EASIER TO HEAL: Mr Dudley Dragon, 80, had a heart bypass last year, a minimally invasive procedure done using a robot. He has only three small scars as a result - the longest only 5cm (above, next to nipple) - instead of the usual long scar (right photo) that takes longer to heal.


 

Retired teacher Dudley Dragon had a heart bypass last July, but you would not know it from looking at his chest.

Instead of the long 'zipper' scar that marks out heart bypass survivors, all he has are two 2cm long scars and a 5cm long one.

His surgeons at the National Heart Centre (NHC) used a robot to perform minimally invasive 'keyhole' surgery.

That meant he was spared from having to have his breast bone sawn open - a painful feature of conventional bypass surgery.

His doctors could also operate while his heart was beating, so it did not need to be stopped and restarted.

Mr Dragon, 80, who went home after five days in hospital, said: 'I was spared all that, I was so lucky.
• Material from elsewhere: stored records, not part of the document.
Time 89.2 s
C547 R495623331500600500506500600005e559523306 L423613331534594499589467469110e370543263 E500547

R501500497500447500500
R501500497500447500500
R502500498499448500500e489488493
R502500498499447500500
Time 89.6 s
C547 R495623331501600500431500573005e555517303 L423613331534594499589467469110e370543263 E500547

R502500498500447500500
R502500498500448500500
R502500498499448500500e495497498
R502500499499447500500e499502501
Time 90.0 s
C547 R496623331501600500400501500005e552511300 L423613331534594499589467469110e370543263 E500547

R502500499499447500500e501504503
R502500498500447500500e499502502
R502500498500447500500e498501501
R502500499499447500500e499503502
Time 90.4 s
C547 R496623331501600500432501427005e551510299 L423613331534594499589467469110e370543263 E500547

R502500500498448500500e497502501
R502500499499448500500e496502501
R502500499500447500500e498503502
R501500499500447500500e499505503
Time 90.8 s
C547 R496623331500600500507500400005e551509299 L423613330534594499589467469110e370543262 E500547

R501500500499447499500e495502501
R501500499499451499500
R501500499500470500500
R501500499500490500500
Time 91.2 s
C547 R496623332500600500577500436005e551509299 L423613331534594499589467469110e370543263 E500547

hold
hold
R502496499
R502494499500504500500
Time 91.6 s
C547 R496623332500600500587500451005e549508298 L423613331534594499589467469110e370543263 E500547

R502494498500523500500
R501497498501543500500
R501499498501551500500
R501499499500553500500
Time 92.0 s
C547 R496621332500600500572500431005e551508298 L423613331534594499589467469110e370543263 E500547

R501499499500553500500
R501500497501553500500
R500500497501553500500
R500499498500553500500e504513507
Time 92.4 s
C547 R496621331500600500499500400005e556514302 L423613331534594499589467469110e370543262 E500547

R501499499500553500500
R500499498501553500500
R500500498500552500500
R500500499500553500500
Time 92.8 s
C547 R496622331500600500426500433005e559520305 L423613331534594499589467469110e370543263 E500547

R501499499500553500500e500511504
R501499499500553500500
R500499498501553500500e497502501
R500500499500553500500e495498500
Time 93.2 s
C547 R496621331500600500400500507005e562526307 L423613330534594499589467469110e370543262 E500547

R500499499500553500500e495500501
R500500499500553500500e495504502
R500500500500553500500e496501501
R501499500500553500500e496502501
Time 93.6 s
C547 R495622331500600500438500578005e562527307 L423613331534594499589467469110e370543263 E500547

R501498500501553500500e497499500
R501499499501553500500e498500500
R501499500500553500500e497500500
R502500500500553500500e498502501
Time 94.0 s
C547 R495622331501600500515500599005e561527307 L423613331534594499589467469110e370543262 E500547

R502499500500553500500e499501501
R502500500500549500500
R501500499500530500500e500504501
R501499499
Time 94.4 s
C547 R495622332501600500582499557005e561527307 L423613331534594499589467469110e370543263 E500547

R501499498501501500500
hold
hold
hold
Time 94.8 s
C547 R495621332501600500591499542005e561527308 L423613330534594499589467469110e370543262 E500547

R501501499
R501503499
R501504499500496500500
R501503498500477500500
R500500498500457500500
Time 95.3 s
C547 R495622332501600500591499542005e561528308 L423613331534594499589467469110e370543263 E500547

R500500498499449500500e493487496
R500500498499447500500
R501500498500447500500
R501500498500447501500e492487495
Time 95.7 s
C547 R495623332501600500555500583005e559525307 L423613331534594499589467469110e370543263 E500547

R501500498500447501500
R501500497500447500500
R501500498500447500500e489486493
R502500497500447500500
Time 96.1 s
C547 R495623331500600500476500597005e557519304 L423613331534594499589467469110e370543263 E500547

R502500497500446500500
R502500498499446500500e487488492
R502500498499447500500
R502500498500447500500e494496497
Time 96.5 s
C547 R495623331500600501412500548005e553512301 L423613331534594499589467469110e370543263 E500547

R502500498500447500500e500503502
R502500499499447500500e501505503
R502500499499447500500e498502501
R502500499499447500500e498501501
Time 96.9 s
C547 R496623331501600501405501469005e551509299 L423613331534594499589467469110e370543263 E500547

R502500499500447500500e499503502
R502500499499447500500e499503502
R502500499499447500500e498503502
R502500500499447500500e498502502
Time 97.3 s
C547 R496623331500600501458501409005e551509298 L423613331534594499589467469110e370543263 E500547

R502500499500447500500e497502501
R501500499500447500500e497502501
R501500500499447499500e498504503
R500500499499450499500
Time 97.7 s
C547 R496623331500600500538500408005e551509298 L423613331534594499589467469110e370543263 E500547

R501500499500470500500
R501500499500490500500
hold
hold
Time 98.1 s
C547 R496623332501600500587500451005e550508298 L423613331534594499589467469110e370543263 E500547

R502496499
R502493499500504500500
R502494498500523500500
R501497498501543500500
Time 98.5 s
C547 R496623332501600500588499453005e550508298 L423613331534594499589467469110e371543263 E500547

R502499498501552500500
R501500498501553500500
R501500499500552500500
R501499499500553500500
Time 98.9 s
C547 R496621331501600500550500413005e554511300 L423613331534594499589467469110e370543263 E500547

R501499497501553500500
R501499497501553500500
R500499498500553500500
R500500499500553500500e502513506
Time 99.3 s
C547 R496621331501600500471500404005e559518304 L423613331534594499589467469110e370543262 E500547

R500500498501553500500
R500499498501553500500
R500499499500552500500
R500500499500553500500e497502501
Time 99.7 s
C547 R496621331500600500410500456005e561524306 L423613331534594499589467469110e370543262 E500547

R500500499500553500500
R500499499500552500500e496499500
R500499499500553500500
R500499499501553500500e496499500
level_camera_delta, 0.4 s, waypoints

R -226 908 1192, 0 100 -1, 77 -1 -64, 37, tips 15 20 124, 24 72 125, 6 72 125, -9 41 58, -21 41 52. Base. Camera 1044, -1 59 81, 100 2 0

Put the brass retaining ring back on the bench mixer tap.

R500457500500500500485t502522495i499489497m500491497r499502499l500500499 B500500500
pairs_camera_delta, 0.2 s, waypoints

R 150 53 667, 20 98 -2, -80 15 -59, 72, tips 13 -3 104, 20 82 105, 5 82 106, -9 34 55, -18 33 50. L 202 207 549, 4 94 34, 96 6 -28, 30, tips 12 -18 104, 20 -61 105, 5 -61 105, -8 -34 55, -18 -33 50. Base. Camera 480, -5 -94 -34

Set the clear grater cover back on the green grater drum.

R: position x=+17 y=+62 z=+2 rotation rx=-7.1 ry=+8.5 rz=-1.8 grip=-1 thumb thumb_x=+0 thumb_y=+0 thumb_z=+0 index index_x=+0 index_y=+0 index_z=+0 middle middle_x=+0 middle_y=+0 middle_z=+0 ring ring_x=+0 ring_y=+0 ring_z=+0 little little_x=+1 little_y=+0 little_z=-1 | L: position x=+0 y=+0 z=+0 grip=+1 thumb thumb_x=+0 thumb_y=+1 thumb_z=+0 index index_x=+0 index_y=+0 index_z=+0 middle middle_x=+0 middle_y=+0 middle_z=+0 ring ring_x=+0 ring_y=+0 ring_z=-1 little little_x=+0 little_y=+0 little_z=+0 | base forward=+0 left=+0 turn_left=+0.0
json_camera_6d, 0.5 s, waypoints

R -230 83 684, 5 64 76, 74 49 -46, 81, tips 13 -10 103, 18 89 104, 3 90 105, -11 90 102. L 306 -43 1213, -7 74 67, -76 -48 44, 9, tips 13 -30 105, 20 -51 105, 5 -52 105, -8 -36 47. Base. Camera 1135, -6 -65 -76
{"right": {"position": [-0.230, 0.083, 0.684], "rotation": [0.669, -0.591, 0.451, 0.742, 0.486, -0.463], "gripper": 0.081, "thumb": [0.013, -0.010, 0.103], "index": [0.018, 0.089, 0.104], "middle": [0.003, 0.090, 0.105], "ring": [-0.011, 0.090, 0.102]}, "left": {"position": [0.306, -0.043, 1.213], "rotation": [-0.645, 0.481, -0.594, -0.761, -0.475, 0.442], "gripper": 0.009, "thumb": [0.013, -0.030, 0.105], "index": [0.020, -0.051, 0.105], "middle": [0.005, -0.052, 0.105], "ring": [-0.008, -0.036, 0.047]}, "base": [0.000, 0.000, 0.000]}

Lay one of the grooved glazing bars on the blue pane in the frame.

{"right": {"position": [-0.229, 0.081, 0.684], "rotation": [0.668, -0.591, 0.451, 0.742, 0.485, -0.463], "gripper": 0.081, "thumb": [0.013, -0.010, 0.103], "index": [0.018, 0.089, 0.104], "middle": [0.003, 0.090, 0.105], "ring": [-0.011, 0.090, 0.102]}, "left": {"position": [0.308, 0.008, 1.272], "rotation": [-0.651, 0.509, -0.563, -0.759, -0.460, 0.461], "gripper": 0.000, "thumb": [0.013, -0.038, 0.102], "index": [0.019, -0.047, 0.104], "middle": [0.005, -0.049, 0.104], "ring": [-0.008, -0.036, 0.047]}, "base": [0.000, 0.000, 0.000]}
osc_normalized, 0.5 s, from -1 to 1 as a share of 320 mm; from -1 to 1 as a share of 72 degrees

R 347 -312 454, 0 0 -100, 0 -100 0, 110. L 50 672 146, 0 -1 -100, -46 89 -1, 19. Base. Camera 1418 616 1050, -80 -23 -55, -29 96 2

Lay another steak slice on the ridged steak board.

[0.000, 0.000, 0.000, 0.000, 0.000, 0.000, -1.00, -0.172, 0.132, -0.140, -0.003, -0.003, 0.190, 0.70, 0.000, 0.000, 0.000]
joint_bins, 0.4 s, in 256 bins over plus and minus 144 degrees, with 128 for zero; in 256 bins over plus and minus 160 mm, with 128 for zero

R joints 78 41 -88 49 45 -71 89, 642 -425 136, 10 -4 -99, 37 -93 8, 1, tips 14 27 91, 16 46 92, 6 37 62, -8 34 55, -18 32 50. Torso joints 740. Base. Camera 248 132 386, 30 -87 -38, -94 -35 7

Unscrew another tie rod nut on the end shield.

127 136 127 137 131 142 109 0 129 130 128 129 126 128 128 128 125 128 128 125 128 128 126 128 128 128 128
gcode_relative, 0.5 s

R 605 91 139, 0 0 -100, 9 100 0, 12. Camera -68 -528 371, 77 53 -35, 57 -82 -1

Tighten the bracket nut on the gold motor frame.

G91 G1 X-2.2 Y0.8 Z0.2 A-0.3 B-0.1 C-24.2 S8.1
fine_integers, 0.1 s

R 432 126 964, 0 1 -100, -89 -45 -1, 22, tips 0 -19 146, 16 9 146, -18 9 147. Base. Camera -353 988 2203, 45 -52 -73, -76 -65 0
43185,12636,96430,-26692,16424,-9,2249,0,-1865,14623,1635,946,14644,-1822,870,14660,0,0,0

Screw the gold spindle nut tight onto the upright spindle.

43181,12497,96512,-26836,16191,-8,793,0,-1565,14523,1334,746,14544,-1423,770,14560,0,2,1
Surprisingly, there wasn't any pain after the operation.'

The use of the robot, called the da Vinci surgical system, has allowed heart surgeons here to perform heart bypasses, repair heart valves and remove chest tumours in a minimally invasive way.

So far, they have carried out operations on 15 patients, including Mr Dragon. Mount Elizabeth Hospital has done a handful of robotic heart procedures too.

As robotic heart procedures are still new, doctors operate only on patients whose conditions are not complicated, and who agree to the procedures.

Mr Dragon recalled making the decision: 'At first I was puzzled, and asked my doctor: 'How can the robot do the operation?'

'But after he said he controls it, and that he had operated on four patients successfully, I was reassured.'

The NHC started a three-year programme in 2006 to evaluate robotic heart surgery, funded by $1.5 million from its parent group, Singapore Health Services.

The trial will be considered successful if the results are 'at least equivalent to conventional procedures', said Associate Professor Koh Tian Hai, the NHC's medical director.

The robotic procedure is meant to result in less pain, less blood loss and faster recovery for patients, said Dr C. Sivathasan, who is leading the robotic heart surgery programme.

Studies in the United States show that most patients are discharged two to three days after the operation, whereas normal bypass patients usually stay six or seven days in hospital.

Most patients here are discharged after four to six days, as doctors want to be careful, Dr Sivathasan said.

In conventional bypass surgery, surgeons need to open up the chest to reach the heart.

They hook up the patient to a heart-lung machine, which takes over the functions of those organs, and stop the heart.

They then attach a vein, removed earlier from the patient's thigh or chest, to the heart arteries to create a bypass that re-channels blood away from blockages.

In a robotic procedure, surgeons no longer need to cut open the chest because the robot's 'arms' can do the job within the chest, entering the body through small cuts.

Seated at a console, the main surgeon controls the robotic arms to get the work done.

For now, the NHC charges the same fee for robotic procedures as conventional operations, though each robotic procedure costs from $2,500 to $5,000 more. A normal bypass there costs a patient staying in a private ward about $24,400.

The robot has also been used for prostate surgery here since 2003.

The NHC marks its 10th anniversary this year with a dinner tomorrow.

Heart facts

Why it matters 
Advances in heart treatment affect a large number of people in Singapore. Heart disease is the No. 2 killer after cancer, accounting for almost 23 per cent of deaths here.

Who has bypass surgery?
Surgeons perform about 4,600 open-heart operations - mostly bypass surgery - in Singapore each year.

What it costs 
A patient in a private ward pays about $24,400 and stays in hospital for about nine days after open-heart bypass surgery at the National Heart Centre.

For now, robotic-assisted surgery patients pay the same, though the heart centre says their operations cost $2,500 to $5,000 more than normal bypass surgery.